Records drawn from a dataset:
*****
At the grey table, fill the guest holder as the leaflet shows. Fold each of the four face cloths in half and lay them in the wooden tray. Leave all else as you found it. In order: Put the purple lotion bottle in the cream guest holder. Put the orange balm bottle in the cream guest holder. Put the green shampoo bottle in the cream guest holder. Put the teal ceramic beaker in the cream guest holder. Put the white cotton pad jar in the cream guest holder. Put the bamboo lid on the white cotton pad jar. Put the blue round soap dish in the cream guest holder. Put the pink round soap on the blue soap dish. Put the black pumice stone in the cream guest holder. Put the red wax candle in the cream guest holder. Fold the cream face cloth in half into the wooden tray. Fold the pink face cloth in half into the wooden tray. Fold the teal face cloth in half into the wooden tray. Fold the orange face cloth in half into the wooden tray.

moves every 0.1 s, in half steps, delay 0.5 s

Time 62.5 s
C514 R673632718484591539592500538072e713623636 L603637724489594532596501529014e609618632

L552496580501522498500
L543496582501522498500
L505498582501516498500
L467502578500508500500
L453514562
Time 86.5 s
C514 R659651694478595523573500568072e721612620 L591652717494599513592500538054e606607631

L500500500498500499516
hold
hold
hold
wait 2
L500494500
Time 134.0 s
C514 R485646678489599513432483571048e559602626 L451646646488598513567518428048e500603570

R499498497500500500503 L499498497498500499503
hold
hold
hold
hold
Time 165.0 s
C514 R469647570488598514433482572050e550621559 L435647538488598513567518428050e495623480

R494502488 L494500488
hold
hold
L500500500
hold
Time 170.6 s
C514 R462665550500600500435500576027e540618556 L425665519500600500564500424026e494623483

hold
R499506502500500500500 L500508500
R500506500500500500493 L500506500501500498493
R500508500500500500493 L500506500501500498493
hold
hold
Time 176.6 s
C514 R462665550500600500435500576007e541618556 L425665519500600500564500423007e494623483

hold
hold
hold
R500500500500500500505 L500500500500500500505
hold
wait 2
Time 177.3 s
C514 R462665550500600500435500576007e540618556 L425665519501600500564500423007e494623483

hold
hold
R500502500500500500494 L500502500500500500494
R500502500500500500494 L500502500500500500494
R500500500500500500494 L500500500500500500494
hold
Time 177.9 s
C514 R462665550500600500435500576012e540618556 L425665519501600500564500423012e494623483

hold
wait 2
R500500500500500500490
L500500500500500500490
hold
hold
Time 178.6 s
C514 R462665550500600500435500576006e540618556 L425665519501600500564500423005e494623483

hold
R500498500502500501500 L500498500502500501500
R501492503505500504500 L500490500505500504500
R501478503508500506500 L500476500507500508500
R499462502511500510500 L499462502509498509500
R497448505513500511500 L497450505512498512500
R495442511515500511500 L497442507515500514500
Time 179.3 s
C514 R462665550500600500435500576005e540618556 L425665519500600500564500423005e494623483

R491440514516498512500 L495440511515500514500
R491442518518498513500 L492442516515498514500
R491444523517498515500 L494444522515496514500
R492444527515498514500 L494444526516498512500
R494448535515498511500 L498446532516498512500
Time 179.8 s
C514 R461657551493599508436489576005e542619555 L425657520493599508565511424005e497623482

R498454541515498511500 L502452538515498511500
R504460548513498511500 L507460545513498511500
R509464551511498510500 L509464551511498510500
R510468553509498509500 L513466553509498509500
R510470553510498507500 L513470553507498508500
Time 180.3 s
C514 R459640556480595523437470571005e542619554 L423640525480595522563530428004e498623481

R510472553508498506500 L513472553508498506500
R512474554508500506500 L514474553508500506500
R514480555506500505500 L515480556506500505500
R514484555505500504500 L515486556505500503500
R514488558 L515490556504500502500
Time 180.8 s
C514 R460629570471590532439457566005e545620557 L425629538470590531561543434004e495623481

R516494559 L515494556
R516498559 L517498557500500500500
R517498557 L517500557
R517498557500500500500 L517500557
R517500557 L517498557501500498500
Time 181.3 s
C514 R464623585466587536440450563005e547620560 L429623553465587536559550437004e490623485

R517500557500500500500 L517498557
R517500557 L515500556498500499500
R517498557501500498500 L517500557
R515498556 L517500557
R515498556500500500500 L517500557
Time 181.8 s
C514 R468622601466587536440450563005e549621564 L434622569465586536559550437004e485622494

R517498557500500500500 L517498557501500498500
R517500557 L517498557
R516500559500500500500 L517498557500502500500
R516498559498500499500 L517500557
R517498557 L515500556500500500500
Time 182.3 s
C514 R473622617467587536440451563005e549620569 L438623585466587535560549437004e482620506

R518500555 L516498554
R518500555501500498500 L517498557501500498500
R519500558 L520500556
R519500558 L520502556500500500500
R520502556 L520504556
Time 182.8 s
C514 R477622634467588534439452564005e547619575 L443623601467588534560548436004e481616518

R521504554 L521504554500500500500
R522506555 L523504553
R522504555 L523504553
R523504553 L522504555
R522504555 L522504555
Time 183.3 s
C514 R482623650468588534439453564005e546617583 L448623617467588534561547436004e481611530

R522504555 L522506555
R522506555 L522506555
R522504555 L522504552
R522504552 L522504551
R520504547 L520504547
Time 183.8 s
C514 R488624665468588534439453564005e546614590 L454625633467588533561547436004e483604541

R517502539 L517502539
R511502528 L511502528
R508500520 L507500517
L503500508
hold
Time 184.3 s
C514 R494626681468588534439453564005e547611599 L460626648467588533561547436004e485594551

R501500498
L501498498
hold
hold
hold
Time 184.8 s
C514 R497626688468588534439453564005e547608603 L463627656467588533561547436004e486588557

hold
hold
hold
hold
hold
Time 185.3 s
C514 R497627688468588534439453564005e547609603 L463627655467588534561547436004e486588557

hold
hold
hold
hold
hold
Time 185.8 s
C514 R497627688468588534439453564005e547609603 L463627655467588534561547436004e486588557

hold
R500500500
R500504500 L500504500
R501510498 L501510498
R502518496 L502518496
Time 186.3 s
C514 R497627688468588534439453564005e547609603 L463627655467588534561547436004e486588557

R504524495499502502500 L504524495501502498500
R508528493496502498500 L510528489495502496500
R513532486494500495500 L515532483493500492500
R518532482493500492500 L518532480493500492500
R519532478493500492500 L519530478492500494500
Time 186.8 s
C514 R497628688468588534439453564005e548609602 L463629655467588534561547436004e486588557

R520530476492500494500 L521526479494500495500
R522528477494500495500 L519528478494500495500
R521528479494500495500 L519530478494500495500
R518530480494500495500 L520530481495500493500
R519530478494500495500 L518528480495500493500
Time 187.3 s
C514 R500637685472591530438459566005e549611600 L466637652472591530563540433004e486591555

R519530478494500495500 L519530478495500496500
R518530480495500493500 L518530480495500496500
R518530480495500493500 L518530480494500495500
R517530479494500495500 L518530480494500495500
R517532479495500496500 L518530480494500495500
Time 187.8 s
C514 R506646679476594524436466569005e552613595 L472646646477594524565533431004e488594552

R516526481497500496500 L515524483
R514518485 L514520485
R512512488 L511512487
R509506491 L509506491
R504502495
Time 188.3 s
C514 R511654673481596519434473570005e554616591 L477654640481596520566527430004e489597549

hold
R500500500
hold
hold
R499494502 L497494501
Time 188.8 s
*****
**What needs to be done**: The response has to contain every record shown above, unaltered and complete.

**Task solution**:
At the grey table, fill the guest holder as the leaflet shows. Fold each of the four face cloths in half and lay them in the wooden tray. Leave all else as you found it. In order: Put the purple lotion bottle in the cream guest holder. Put the orange balm bottle in the cream guest holder. Put the green shampoo bottle in the cream guest holder. Put the teal ceramic beaker in the cream guest holder. Put the white cotton pad jar in the cream guest holder. Put the bamboo lid on the white cotton pad jar. Put the blue round soap dish in the cream guest holder. Put the pink round soap on the blue soap dish. Put the black pumice stone in the cream guest holder. Put the red wax candle in the cream guest holder. Fold the cream face cloth in half into the wooden tray. Fold the pink face cloth in half into the wooden tray. Fold the teal face cloth in half into the wooden tray. Fold the orange face cloth in half into the wooden tray.

moves every 0.1 s, in half steps, delay 0.5 s

Time 62.5 s
C514 R673632718484591539592500538072e713623636 L603637724489594532596501529014e609618632

L552496580501522498500
L543496582501522498500
L505498582501516498500
L467502578500508500500
L453514562
Time 86.5 s
C514 R659651694478595523573500568072e721612620 L591652717494599513592500538054e606607631

L500500500498500499516
hold
hold
hold
wait 2
L500494500
Time 134.0 s
C514 R485646678489599513432483571048e559602626 L451646646488598513567518428048e500603570

R499498497500500500503 L499498497498500499503
hold
hold
hold
hold
Time 165.0 s
C514 R469647570488598514433482572050e550621559 L435647538488598513567518428050e495623480

R494502488 L494500488
hold
hold
L500500500
hold
Time 170.6 s
C514 R462665550500600500435500576027e540618556 L425665519500600500564500424026e494623483

hold
R499506502500500500500 L500508500
R500506500500500500493 L500506500501500498493
R500508500500500500493 L500506500501500498493
hold
hold
Time 176.6 s
C514 R462665550500600500435500576007e541618556 L425665519500600500564500423007e494623483

hold
hold
hold
R500500500500500500505 L500500500500500500505
hold
wait 2
Time 177.3 s
C514 R462665550500600500435500576007e540618556 L425665519501600500564500423007e494623483

hold
hold
R500502500500500500494 L500502500500500500494
R500502500500500500494 L500502500500500500494
R500500500500500500494 L500500500500500500494
hold
Time 177.9 s
C514 R462665550500600500435500576012e540618556 L425665519501600500564500423012e494623483

hold
wait 2
R500500500500500500490
L500500500500500500490
hold
hold
Time 178.6 s
C514 R462665550500600500435500576006e540618556 L425665519501600500564500423005e494623483

hold
R500498500502500501500 L500498500502500501500
R501492503505500504500 L500490500505500504500
R501478503508500506500 L500476500507500508500
R499462502511500510500 L499462502509498509500
R497448505513500511500 L497450505512498512500
R495442511515500511500 L497442507515500514500
Time 179.3 s
C514 R462665550500600500435500576005e540618556 L425665519500600500564500423005e494623483

R491440514516498512500 L495440511515500514500
R491442518518498513500 L492442516515498514500
R491444523517498515500 L494444522515496514500
R492444527515498514500 L494444526516498512500
R494448535515498511500 L498446532516498512500
Time 179.8 s
C514 R461657551493599508436489576005e542619555 L425657520493599508565511424005e497623482

R498454541515498511500 L502452538515498511500
R504460548513498511500 L507460545513498511500
R509464551511498510500 L509464551511498510500
R510468553509498509500 L513466553509498509500
R510470553510498507500 L513470553507498508500
Time 180.3 s
C514 R459640556480595523437470571005e542619554 L423640525480595522563530428004e498623481

R510472553508498506500 L513472553508498506500
R512474554508500506500 L514474553508500506500
R514480555506500505500 L515480556506500505500
R514484555505500504500 L515486556505500503500
R514488558 L515490556504500502500
Time 180.8 s
C514 R460629570471590532439457566005e545620557 L425629538470590531561543434004e495623481

R516494559 L515494556
R516498559 L517498557500500500500
R517498557 L517500557
R517498557500500500500 L517500557
R517500557 L517498557501500498500
Time 181.3 s
C514 R464623585466587536440450563005e547620560 L429623553465587536559550437004e490623485

R517500557500500500500 L517498557
R517500557 L515500556498500499500
R517498557501500498500 L517500557
R515498556 L517500557
R515498556500500500500 L517500557
Time 181.8 s
C514 R468622601466587536440450563005e549621564 L434622569465586536559550437004e485622494

R517498557500500500500 L517498557501500498500
R517500557 L517498557
R516500559500500500500 L517498557500502500500
R516498559498500499500 L517500557
R517498557 L515500556500500500500
Time 182.3 s
C514 R473622617467587536440451563005e549620569 L438623585466587535560549437004e482620506

R518500555 L516498554
R518500555501500498500 L517498557501500498500
R519500558 L520500556
R519500558 L520502556500500500500
R520502556 L520504556
Time 182.8 s
C514 R477622634467588534439452564005e547619575 L443623601467588534560548436004e481616518

R521504554 L521504554500500500500
R522506555 L523504553
R522504555 L523504553
R523504553 L522504555
R522504555 L522504555
Time 183.3 s
C514 R482623650468588534439453564005e546617583 L448623617467588534561547436004e481611530

R522504555 L522506555
R522506555 L522506555
R522504555 L522504552
R522504552 L522504551
R520504547 L520504547
Time 183.8 s
C514 R488624665468588534439453564005e546614590 L454625633467588533561547436004e483604541

R517502539 L517502539
R511502528 L511502528
R508500520 L507500517
L503500508
hold
Time 184.3 s
C514 R494626681468588534439453564005e547611599 L460626648467588533561547436004e485594551

R501500498
L501498498
hold
hold
hold
Time 184.8 s
C514 R497626688468588534439453564005e547608603 L463627656467588533561547436004e486588557

hold
hold
hold
hold
hold
Time 185.3 s
C514 R497627688468588534439453564005e547609603 L463627655467588534561547436004e486588557

hold
hold
hold
hold
hold
Time 185.8 s
C514 R497627688468588534439453564005e547609603 L463627655467588534561547436004e486588557

hold
R500500500
R500504500 L500504500
R501510498 L501510498
R502518496 L502518496
Time 186.3 s
C514 R497627688468588534439453564005e547609603 L463627655467588534561547436004e486588557

R504524495499502502500 L504524495501502498500
R508528493496502498500 L510528489495502496500
R513532486494500495500 L515532483493500492500
R518532482493500492500 L518532480493500492500
R519532478493500492500 L519530478492500494500
Time 186.8 s
C514 R497628688468588534439453564005e548609602 L463629655467588534561547436004e486588557

R520530476492500494500 L521526479494500495500
R522528477494500495500 L519528478494500495500
R521528479494500495500 L519530478494500495500
R518530480494500495500 L520530481495500493500
R519530478494500495500 L518528480495500493500
Time 187.3 s
C514 R500637685472591530438459566005e549611600 L466637652472591530563540433004e486591555

R519530478494500495500 L519530478495500496500
R518530480495500493500 L518530480495500496500
R518530480495500493500 L518530480494500495500
R517530479494500495500 L518530480494500495500
R517532479495500496500 L518530480494500495500
Time 187.8 s
C514 R506646679476594524436466569005e552613595 L472646646477594524565533431004e488594552

R516526481497500496500 L515524483
R514518485 L514520485
R512512488 L511512487
R509506491 L509506491
R504502495
Time 188.3 s
C514 R511654673481596519434473570005e554616591 L477654640481596520566527430004e489597549

hold
R500500500
hold
hold
R499494502 L497494501
Time 188.8 s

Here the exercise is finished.